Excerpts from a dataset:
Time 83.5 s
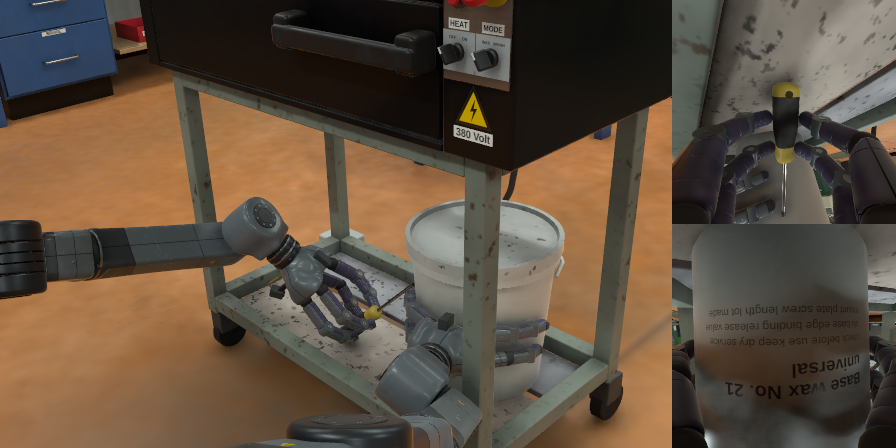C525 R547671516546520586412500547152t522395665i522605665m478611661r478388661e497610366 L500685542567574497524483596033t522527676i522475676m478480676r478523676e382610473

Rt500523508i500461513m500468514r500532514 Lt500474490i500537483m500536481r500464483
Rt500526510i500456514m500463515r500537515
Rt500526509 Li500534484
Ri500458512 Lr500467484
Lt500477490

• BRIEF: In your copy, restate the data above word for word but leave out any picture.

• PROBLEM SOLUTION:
Time 83.5 s
C525 R547671516546520586412500547152t522395665i522605665m478611661r478388661e497610366 L500685542567574497524483596033t522527676i522475676m478480676r478523676e382610473

Rt500523508i500461513m500468514r500532514 Lt500474490i500537483m500536481r500464483
Rt500526510i500456514m500463515r500537515
Rt500526509 Li500534484
Ri500458512 Lr500467484
Lt500477490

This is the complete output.